Below is a table which shows both the F1-score for our models. We see that the F1-score is generally low. To deduce these scores, I have done several different tran/test combinations. In all of these combinations, the best score was 0.67 for the F1-score.
Model | Config | Features | Score |
---|---|---|---|
Naive Bayes | Gaussian/default | all | 0.44 |
SVM | {'kernel': 'rbf', 'C': 1, 'class_weight': 'balanced'} | Startyear client, Duration, payments | 0.67 |
Logistic Regression | 'C': 1, 'class_weight': 'balanced', 'penalty': 'l2' | Amount, Payments, Startyear Client, Balance | 0.39 |
Decision Tree | {'max_depth': 3, 'max_features': 0.75} | Amount, Balance | 0.33 |
Bagging | base_estimatior: Cart, n_estimators: 1000 | all | 0.4 |
AdaBoost | n_estimators: 1000 | all | 0.5 |
Random Forest | n_estimators: 1000 | all | 0.4 |
As our SVM seems to perfom the best, we choose to use it as our final model. In other checks, we found it to be a quite robust method, performing well in combination with the gridsearch function for various subsets.
We chose the SVM with a radial basis function as kernel and a simple C parameter (the misclassification/simplicity tradeoff) of value 1. This combined with balanced class weights (due to skewness) provides a very solid model.
The combination of both training and testing sets gives us a robust model, which I have tested on different splits. The score of only 0.67 makes the results not trustwordy enough to use in production. We do however have a low benchmark (no machine learning based predictions are often done by banks). Therefore, we may even say it is acceptable (but far from optimal).
I would have liked a better model and this sure is work for future improvement. More data and more customers would cetrainly help in this case.
Our simple SVM outperforms the Naive Bayes classifier with an F1-score of 0.67 vs 0.44. This means that it has a significant improvement over the other model and we can therefore justify changing to an SVM implementation.
Our final question is whether we can predict if running loans will get into trouble. Remember that we did not use past payment issues as predictor, loans which lack this information (newly formed) can then not be correctly classified.

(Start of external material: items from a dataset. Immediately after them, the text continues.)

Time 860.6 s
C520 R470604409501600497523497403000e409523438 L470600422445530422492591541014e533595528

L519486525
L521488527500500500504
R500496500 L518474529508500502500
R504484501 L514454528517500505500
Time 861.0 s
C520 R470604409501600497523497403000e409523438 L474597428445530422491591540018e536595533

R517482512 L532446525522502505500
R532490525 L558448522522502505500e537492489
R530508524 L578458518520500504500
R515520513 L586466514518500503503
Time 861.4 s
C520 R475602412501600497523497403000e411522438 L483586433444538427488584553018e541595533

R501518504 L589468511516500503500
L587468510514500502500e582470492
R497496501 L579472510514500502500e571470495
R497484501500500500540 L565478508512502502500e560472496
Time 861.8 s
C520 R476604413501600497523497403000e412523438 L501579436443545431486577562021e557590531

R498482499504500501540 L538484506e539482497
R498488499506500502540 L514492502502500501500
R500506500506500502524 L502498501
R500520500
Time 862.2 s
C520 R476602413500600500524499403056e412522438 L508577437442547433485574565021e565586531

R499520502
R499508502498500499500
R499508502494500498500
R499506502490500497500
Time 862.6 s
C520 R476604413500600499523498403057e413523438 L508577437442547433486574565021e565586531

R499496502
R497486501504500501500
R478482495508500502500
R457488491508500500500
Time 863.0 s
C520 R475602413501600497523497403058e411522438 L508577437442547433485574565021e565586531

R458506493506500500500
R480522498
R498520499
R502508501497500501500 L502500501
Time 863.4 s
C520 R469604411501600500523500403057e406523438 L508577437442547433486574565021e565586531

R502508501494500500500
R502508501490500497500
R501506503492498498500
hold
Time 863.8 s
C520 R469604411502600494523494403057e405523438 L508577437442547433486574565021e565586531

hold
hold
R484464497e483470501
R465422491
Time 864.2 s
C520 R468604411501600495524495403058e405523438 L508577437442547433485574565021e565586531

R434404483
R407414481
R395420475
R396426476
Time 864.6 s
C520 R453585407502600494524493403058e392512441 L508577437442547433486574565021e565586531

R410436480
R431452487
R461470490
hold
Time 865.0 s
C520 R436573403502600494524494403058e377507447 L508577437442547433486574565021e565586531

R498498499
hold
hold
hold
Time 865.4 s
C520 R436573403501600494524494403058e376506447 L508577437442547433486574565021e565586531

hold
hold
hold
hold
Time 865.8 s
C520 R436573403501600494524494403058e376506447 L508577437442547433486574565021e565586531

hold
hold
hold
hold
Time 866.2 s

Therefore, we visualize how we classify running loans, based on their past debt. We see that this is not very good. No loans with past debt are classified correctly.
I started this project hoping to find payment issues using network properties. I found however that the data (or any data openly available) was not sufficient to provide me with both a loan/transactional dataset and interesting relationships between parties. Therefore I settled with a more traditional project.
The research question Using a customer's properties and transactional behaviour, can we predict whether or not he/she is able to pay future loan payments? has shown difficult to answer with the given dataset.
A lot of work has gone into manipulating data on the start of the project. Therefore, the data crunching was maybe on the heavy side and I could have spent more time in machine learning. But it was good to go through all the steps in Python for a change (our default language is R) and see where it may be more suitable than our default goto tools.
The machine learning part was therefore somewhat straightforward, different models were tested but none seemed to be a very good predictor. For this, we may need more samples and features.
The final model is somewhat dissapointing, but it is a good example of default machine learning not working for all problems.
The model can be improved in several ways. The data can be cut up in a different way to generate other features. We can take into account the skewness better by either building a skewed training set or generating more samples (with bootstraps, autoencoders or a GAN). This may improve the model and provide us a better prediction for running loans. In the end, the model would benefit from more personal data, often not disclosed in public datasets which better captivates properties of clients.